Sepsis – meist zu spät erkannt
„Die tödliche Krankheit, die selbst Ärzte zu spät erkennen“: Unter diesem Titel hat der Spiegel einen sehr interessanten und lesenswerten Artikel veröffentlicht.
Geschildert wird der Fall eines damals 44-jährigen Patienten, der eine Woche nach einem Routineeingriff einen septischen Schock erlitt. In der Folge erblindete der Patient und verlor seine Fingerkuppen sowie beide Unterschenkel. Vorausgegangen war eine zu spät erkannte und damit auch zu spät behandelte Sepsis. Seitdem ist der Mann erwerbsunfähig und in vielen Bereichen des täglichen Lebens auf fremde Hilfe angewiesen. Der Beitrag beschreibt auch sehr anschaulich die Schwierigkeiten bei der Durchsetzung der Schmerzensgeld- und Schadensersatzansprüche sowie die Probleme bei der Gewährung von Hilfsmitteln durch Behörden oder Krankenkassen.
Sepsis – ein ernstes Problem im deutschen Gesundheitssystem
Die hier geschilderten Probleme kennen wir aus unserem juristischen Alltag nur zu gut, denn wir bearbeiten viele ähnlich gelagerte Fälle. Wie die Autorin im Spiegel richtig feststellt, reden wir hier nicht über einen Einzelfall, sondern über ein sehr ernstes Problem im deutschen Gesundheitssystem.
Bei dem im Spiegel geschilderten Fall entwickelte sich die Sepsis, übrigens die dritthäufigste Todesursache in Deutschland, erst nach der Entlassung aus dem Krankenhaus und war daher für die behandelnden Ärzte daher möglicherweise nicht so einfach zu erkennen.
Anzeichen für eine Sepsis werden oft nicht oder zu spät erkannt
Wichtig ist es jedoch, auch auf die Fälle hinzuweisen, bei denen eine Sepsis noch während des stationären Aufenthaltes auftritt und dennoch zu spät erkannt wird. Die Anzeichen sind für die behandelnden Ärzte oft deutlich erkennbar, werden aber dennoch falsch interpretiert. Auffallend ist, dass die Fehler in der Behandlung sehr häufig in den Abendstunden sowie rund um Feiertage und Wochenenden beginnen.
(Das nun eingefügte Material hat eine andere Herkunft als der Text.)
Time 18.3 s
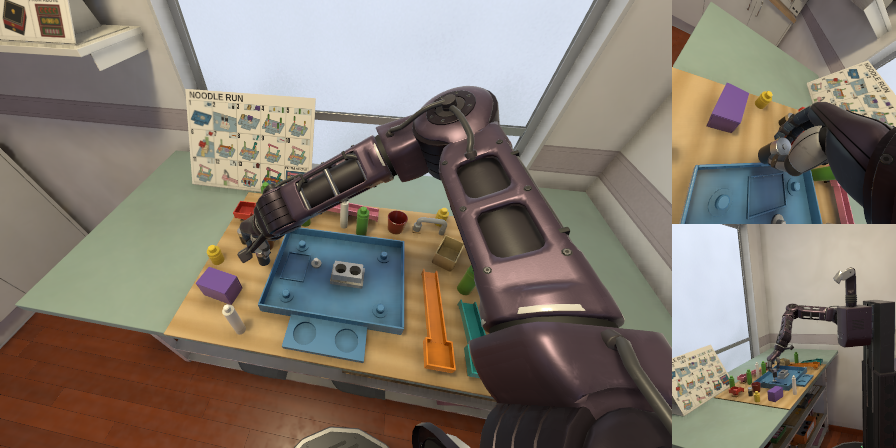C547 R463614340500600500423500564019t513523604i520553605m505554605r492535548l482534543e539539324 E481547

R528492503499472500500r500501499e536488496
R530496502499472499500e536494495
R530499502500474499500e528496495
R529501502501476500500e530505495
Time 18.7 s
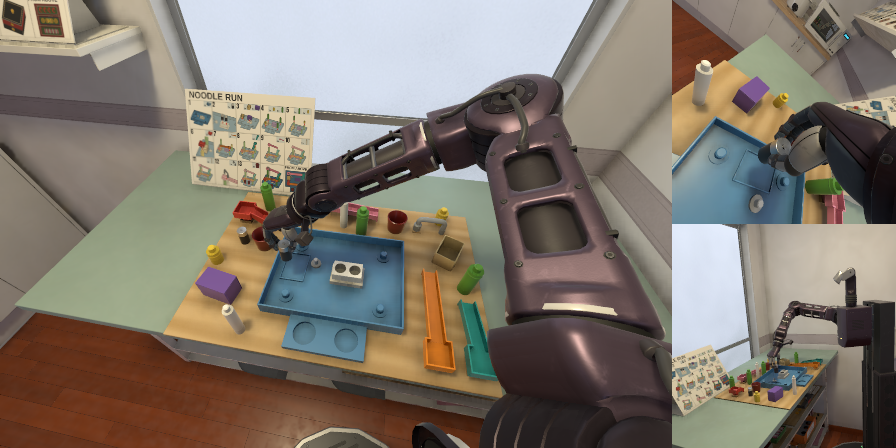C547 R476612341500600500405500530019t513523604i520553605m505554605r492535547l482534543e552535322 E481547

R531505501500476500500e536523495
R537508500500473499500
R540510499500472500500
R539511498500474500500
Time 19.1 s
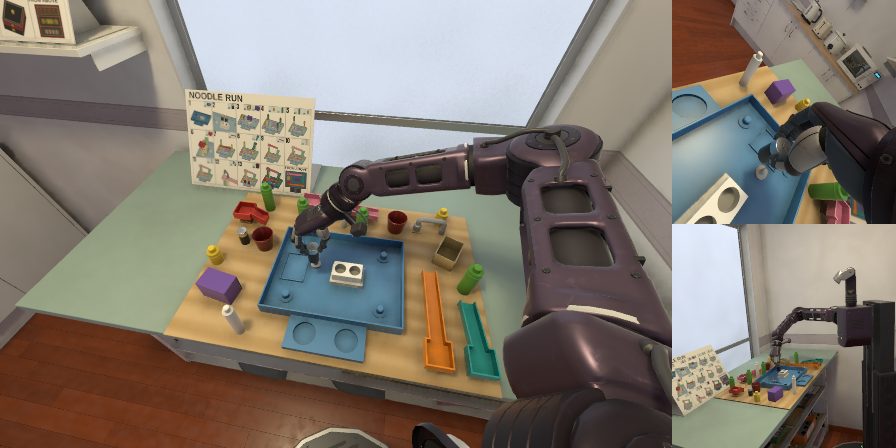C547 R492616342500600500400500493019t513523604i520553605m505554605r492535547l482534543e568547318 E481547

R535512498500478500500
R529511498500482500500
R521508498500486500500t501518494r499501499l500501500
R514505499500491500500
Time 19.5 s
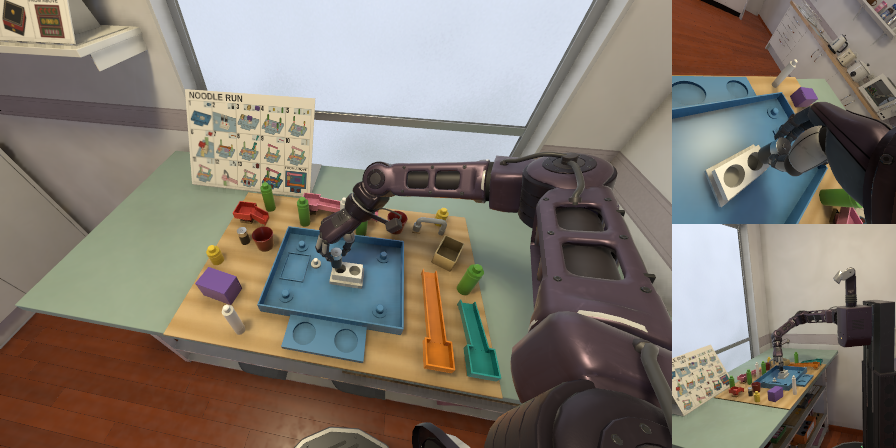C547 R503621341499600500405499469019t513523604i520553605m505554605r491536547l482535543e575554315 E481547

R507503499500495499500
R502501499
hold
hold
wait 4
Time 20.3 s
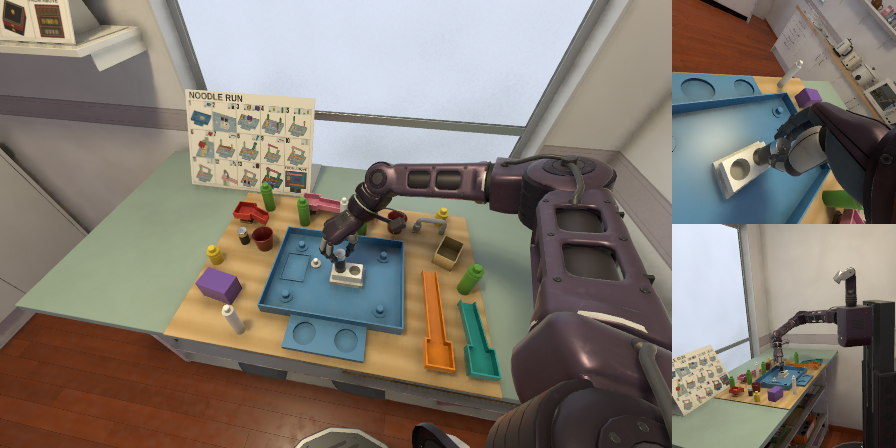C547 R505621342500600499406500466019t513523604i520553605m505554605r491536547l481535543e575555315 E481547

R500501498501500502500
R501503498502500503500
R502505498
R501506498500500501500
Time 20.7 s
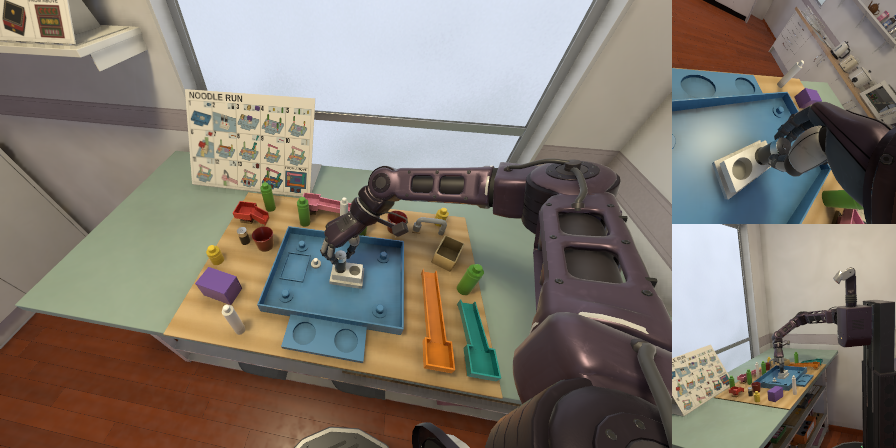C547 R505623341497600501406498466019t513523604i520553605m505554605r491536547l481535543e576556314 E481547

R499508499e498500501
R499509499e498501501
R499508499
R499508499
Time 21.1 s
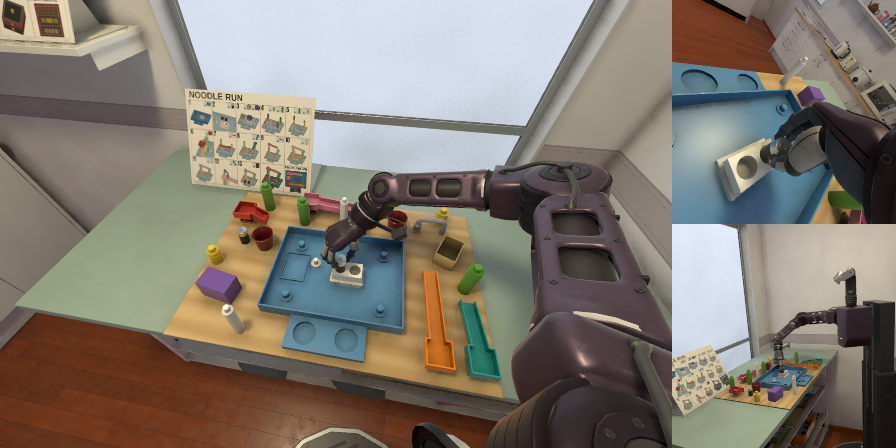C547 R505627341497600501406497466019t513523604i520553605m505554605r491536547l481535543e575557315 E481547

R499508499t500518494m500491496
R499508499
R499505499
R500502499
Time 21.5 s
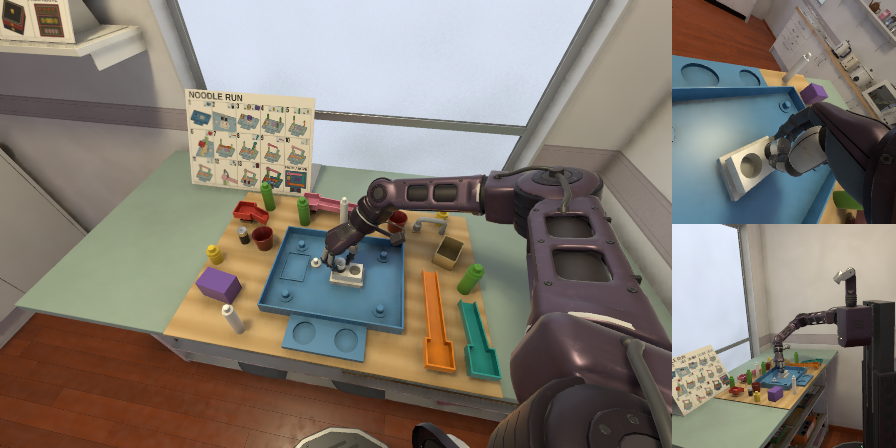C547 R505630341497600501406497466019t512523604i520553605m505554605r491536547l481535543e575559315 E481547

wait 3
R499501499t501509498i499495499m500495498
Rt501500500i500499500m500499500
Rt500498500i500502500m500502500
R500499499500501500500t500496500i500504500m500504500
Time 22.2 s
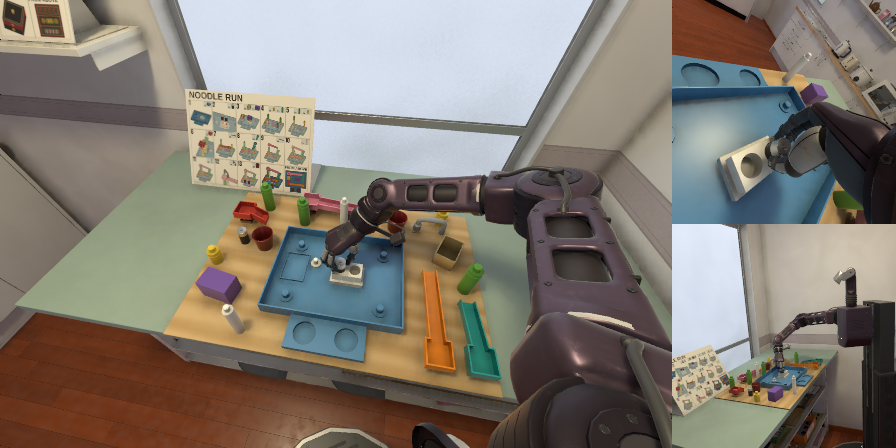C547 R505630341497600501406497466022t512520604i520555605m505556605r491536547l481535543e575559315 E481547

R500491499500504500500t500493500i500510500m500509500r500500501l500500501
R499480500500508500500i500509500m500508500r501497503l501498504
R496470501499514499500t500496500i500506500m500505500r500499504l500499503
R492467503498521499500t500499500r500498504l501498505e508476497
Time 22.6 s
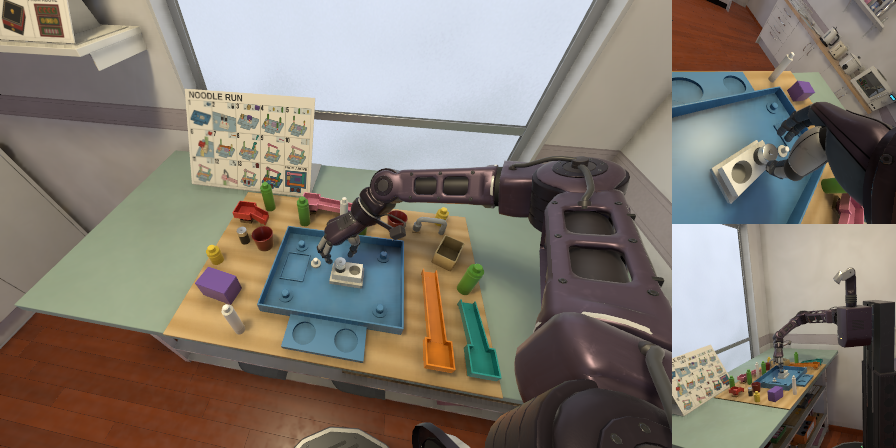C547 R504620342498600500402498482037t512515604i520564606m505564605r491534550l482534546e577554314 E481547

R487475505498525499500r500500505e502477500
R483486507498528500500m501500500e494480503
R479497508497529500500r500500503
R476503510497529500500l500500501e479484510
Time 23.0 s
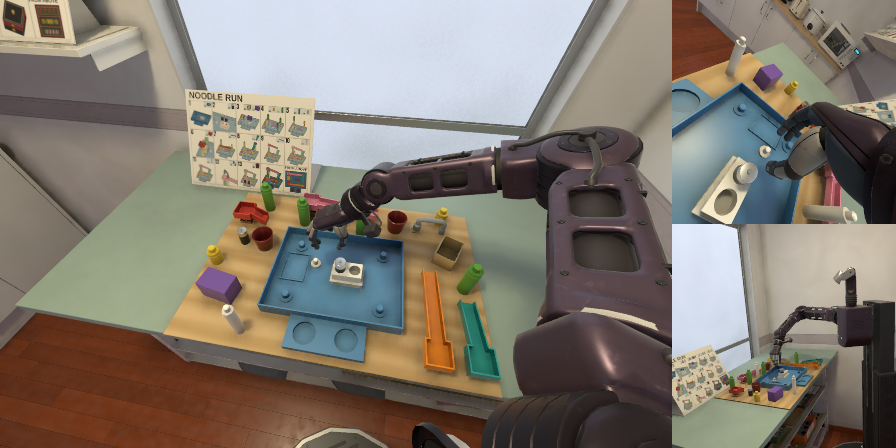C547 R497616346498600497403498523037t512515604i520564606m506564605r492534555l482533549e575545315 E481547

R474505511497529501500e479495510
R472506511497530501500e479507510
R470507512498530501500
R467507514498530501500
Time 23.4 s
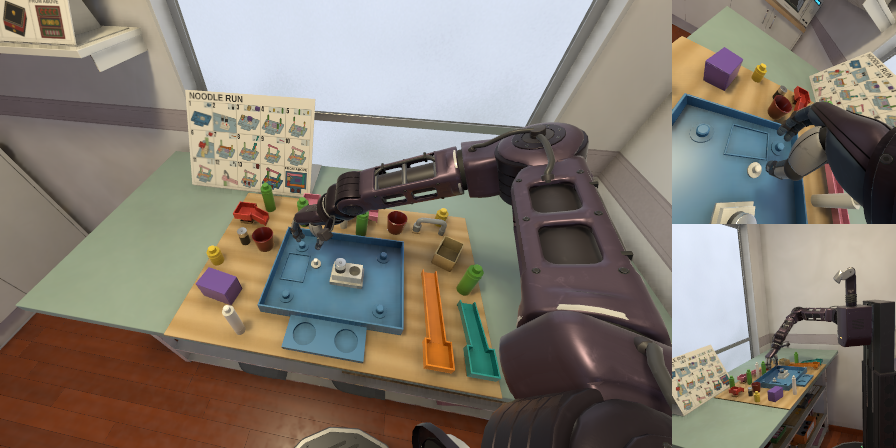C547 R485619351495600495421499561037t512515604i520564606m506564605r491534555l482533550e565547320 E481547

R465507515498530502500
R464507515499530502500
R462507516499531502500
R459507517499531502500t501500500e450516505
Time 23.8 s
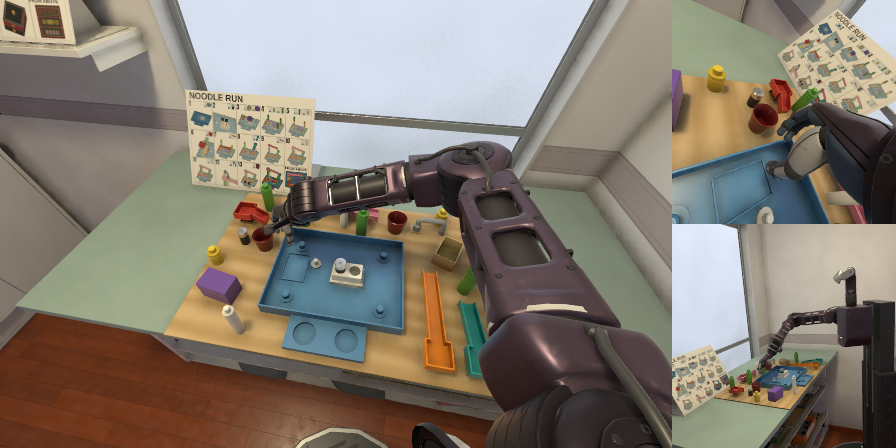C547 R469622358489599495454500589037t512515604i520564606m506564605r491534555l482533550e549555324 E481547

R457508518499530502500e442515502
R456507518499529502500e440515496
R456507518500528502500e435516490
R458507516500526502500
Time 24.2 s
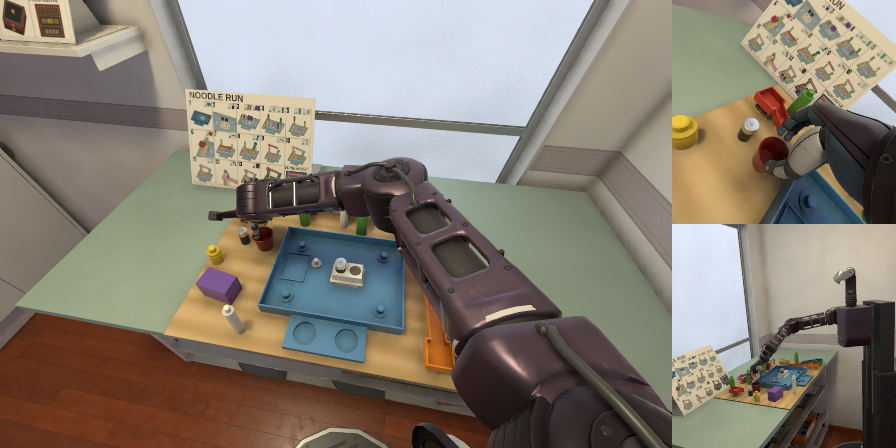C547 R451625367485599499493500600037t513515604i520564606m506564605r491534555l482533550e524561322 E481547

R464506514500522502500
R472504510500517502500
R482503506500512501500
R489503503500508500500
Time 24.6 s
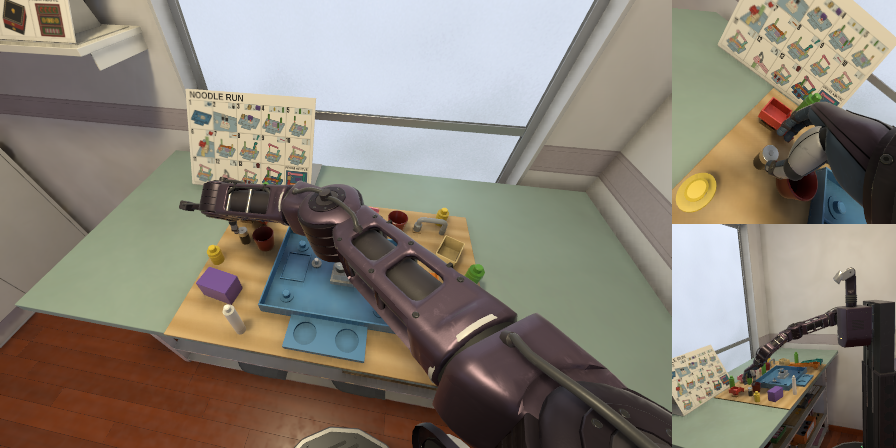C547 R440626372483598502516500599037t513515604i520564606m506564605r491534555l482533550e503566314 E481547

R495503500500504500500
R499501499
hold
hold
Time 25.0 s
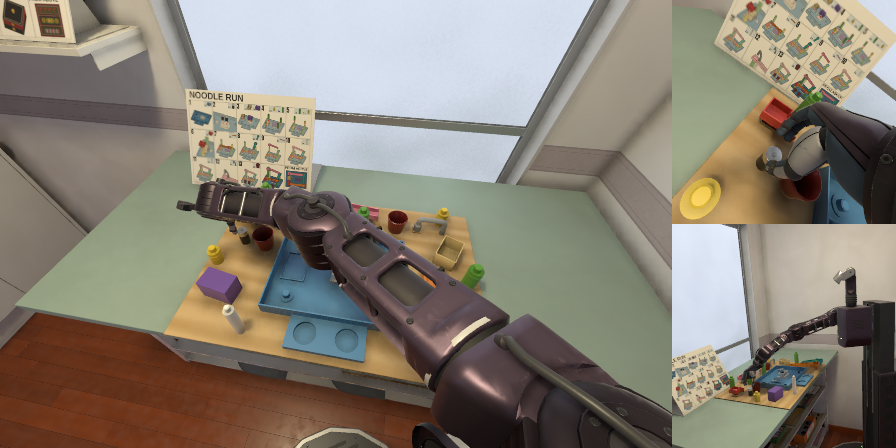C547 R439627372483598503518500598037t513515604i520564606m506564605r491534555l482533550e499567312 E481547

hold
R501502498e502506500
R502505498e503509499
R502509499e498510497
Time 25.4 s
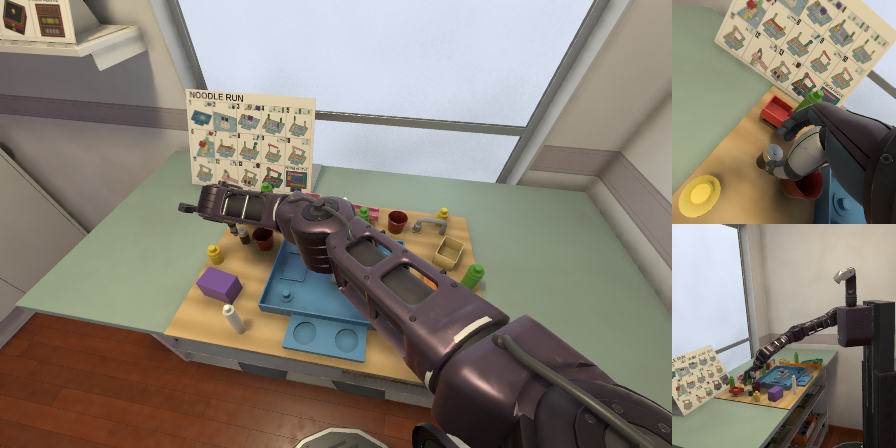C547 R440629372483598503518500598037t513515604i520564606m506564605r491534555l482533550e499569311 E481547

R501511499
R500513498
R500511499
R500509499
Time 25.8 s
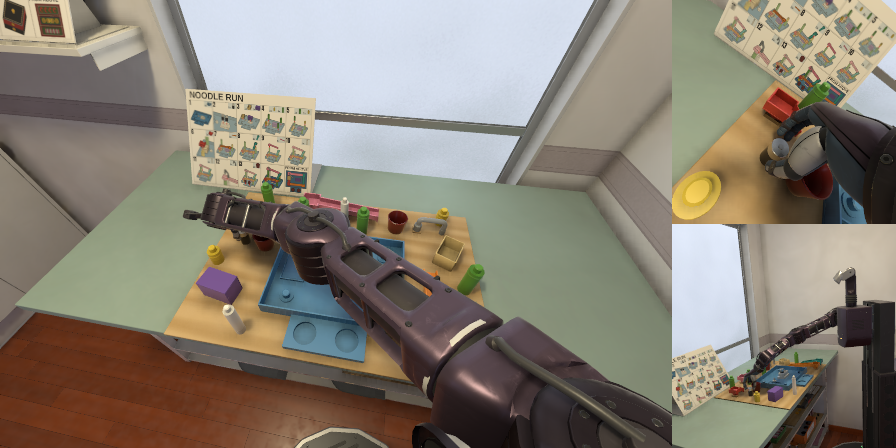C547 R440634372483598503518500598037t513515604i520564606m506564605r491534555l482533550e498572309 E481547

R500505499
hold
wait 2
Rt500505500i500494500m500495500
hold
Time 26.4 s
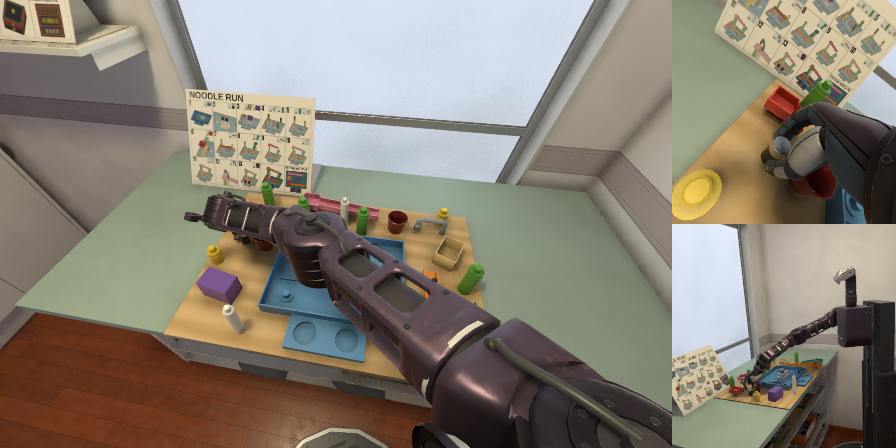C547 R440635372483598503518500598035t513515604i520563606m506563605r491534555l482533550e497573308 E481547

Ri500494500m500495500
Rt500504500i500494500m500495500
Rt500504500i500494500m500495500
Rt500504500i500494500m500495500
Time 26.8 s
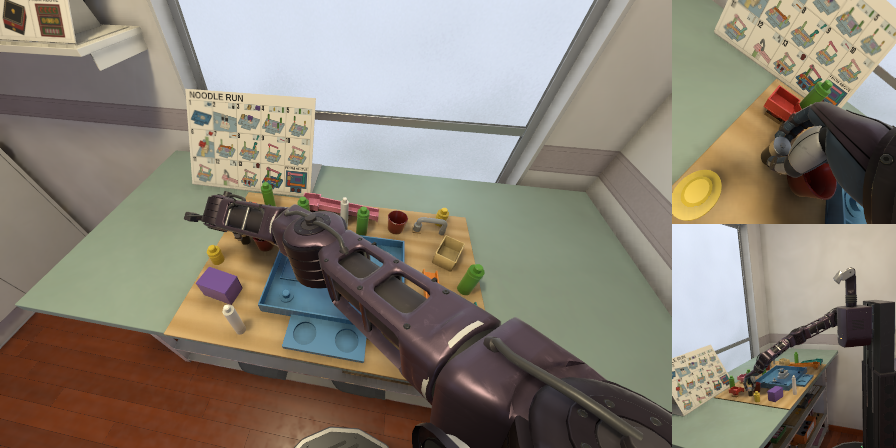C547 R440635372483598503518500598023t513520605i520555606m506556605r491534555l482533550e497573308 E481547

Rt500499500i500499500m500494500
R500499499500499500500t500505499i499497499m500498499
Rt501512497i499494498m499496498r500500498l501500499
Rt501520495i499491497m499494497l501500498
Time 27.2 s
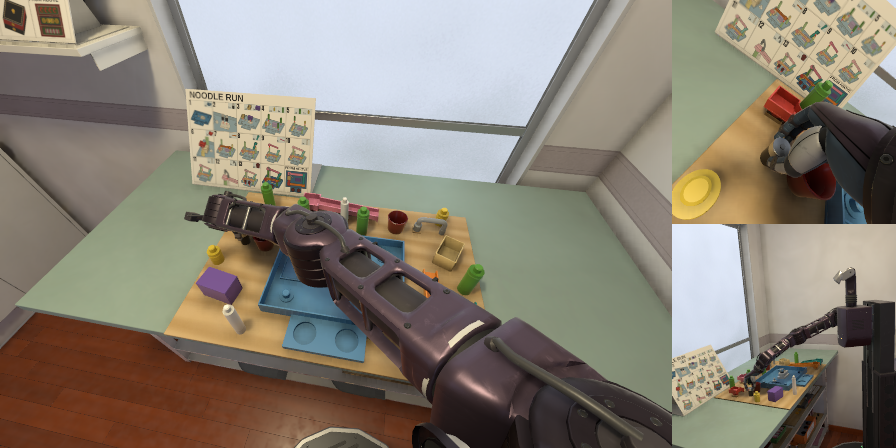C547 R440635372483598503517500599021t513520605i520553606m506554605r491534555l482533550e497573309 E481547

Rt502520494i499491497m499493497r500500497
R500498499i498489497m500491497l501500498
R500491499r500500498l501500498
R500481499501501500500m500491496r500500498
Immer wieder schildern unsere Mandanten, dass sie sich von den behandelnden Ärzten und dem Pflegepersonal nicht ernst genommen fühlten. Oft habe man ihre Klagen als Überempfindlichkeit abgetan. Sätze wie: „Dafür wecke ich jetzt keinen Arzt.“ oder „Sie sind nicht mein einziger Patient, stellen sie sich nicht so an.“ sind keine Seltenheit.
Einige Mandanten berichteten sogar, dass der ursprünglich behandelnde Arzt die richtigen Behandlungsschritte einleiten wollte, er dann aber vor den Augen der Mandanten von einem übergeordneten Arzt „zurückgepfiffen“ wurde. In jedem einzelnen Fall stellte sich die Entscheidung als falsch heraus, was zu katastrophalen gesundheitlichen Folgen für die Mandanten führte.
Wie können solche Diagnosefehler verhindert werden?
- Aufgabe der Krankenhäuser ist es, sicherzustellen, dass an sieben Tagen in der Woche rund um die Uhr die bestmögliche medizinische Betreuung gewährleistet ist.
- Patienten sollten beharrlich und entschieden auf Ihr Recht pochen und sich nicht abwimmeln lassen.
- Planbare stationären Aufenthalte sollten nicht rund um Feiertage oder vor einem Wochenende erfolgen.
Kommt es dennoch zu einer nicht erkannten und zu spät behandelten Sepsis, sollten Sie sich an Ihre Krankenkasse oder eine auf Arzthaftungsrecht spezialisierte Kanzlei wenden und den Fall überprüfen lassen.
Gewähren Behörden oder Ihre Krankenkasse die Ihnen zustehende Hilfsmittel, Pflegegrade oder Erwerbsunfähigkeitsrenten gar nicht oder nicht in dem von Ihnen gewünschten Umfang, sollten sich auf jeden Fall an einen Anwalt für Sozialrecht wenden.